If players are calling your raises a lot, you can use the following strategies to determine when to raise, which will lead to you folding hands in raising positions, which can allow you to regain table respect:
5 handed (20.0%): All pairs, AK-A10, Axs, KQ-KJ, K10s, QJ-Q10, Q9s, Q8s, Q6s, J10s-J9s, 10-9s
4 handed (25.0%): All pairs, AK-A10, Axs, A5, QJ-Q10, Q9s-Q3s, J10, J9s-J8s, KQ-KJ, K10s, K6s, 10-9s, 10-8s, 76s, 65s, 54s
3 handed (33.3%): All pairs, AK-A10, A5-A2, Axs, KQ-K10, K9s-K3s, QJ-Q10, Qxs, J10, J9s-J7s, J5s, 10-9s, 10-8s, 10-7s, 98s, 87s, 76s, 75s, 65s, 64s, 54s
Typically, fast tournaments will conclude once 4-6 handed due to the high blinds. Players will ask to make a deal, and given the crapshootish nature of the tourney at this point, it's typically best to take the split of the remaining prize pool and call it a day. This typically happens when the average stack has 5-10 big blinds or less. But sometimes everyone involved will still have enough chips to play, and it's a sound idea to have some sense of how to play these shorthanded high-blind situations.

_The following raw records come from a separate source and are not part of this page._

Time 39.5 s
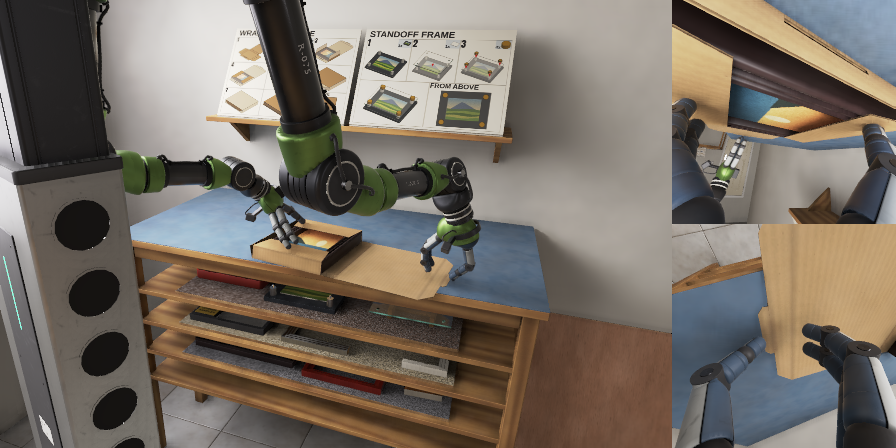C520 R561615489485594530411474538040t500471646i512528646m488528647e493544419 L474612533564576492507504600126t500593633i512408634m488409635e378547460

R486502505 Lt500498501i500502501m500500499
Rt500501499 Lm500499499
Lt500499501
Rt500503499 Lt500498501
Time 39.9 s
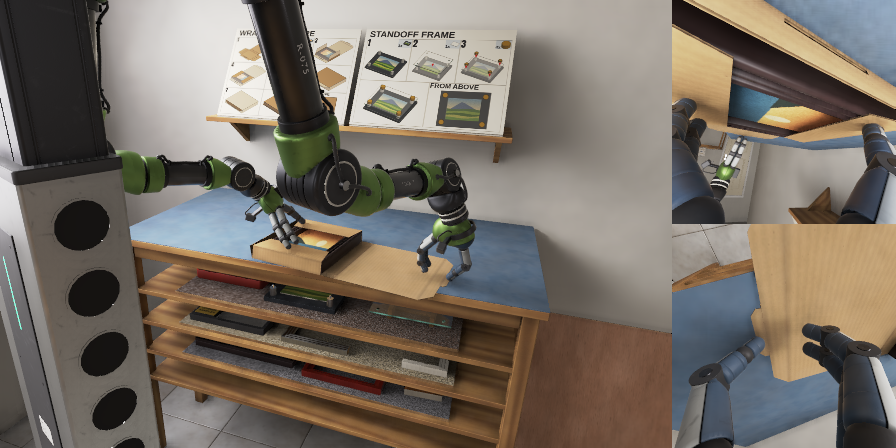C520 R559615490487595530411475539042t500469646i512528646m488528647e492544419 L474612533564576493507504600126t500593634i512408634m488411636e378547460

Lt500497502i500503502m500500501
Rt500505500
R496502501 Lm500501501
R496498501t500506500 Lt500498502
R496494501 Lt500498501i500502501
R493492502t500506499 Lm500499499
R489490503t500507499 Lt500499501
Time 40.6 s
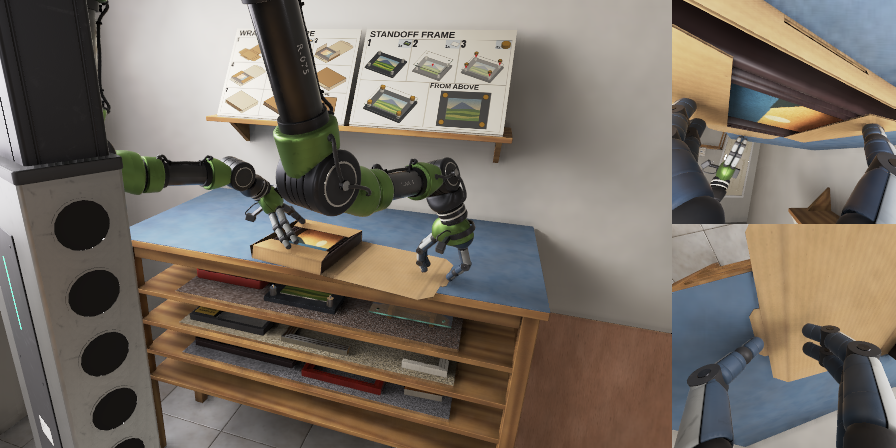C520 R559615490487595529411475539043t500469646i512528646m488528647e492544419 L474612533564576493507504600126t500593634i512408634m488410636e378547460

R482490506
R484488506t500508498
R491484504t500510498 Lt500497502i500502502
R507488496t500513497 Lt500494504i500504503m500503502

Once heads up, the blinds should be fairly high, enough for minraises to hold significant value to both players, so continue minraising preflop. How you play will depend on your opponent's style, though if you're on the short end and he's raising a lot himself preflop, you're looking to get your money in with any decent hand, any Ace, most Kings, Queens with kickers 7 and higher, Jacks-7 and up, 10s-7 and up, though tend to only include the lower range when they're suited or your opponent's rising more frequently. Generally, see a lot of flops with decent holdings or in position, and look for a spot to get your money in, typically with at least 2nd pair or better, or a strong draw to better, on the flop.
On the other side, with a big stack, tend to punish your shorter stacked opponent with preflop raises. Bet a lot of flops and show him he will usually need to pay to continue. This will also tend to make a thinking opponent wary when you do check a flop here and there, as many will think you're slowplaying a monster if you usually bet out.
Another benefit of betting most flops is that, when you do catch a good hand, like top pair or better, or a strong draw to a straight or better, your opponent, knowing you bet a lot of flops, will tend to call you more often and thus pay off your strong hands more often. This is also key to getting him all in when you've got him beat. You want him to get all his chips in with a weak pair or Ace-high when you've got him crushed with top pair or better.
Kill Everyone tends to suggest that you put a short stack all in preflop when his M is 8 or lower. But this makes it too easy for your opponent to catch up, since he can fold all but his best holdings, and typically double through when he does call, which only makes the task of finishing 1st that much harder for us. Just play him straight and aggressive.
Given this approach, it's possible to consistently win at faster tournaments that are widely considered to be a crapshoot by even experts at their style of play. You just need to shorten the raises to meet the scope of play, while remaining aggressive and getting even more aggressive in position as the field thins.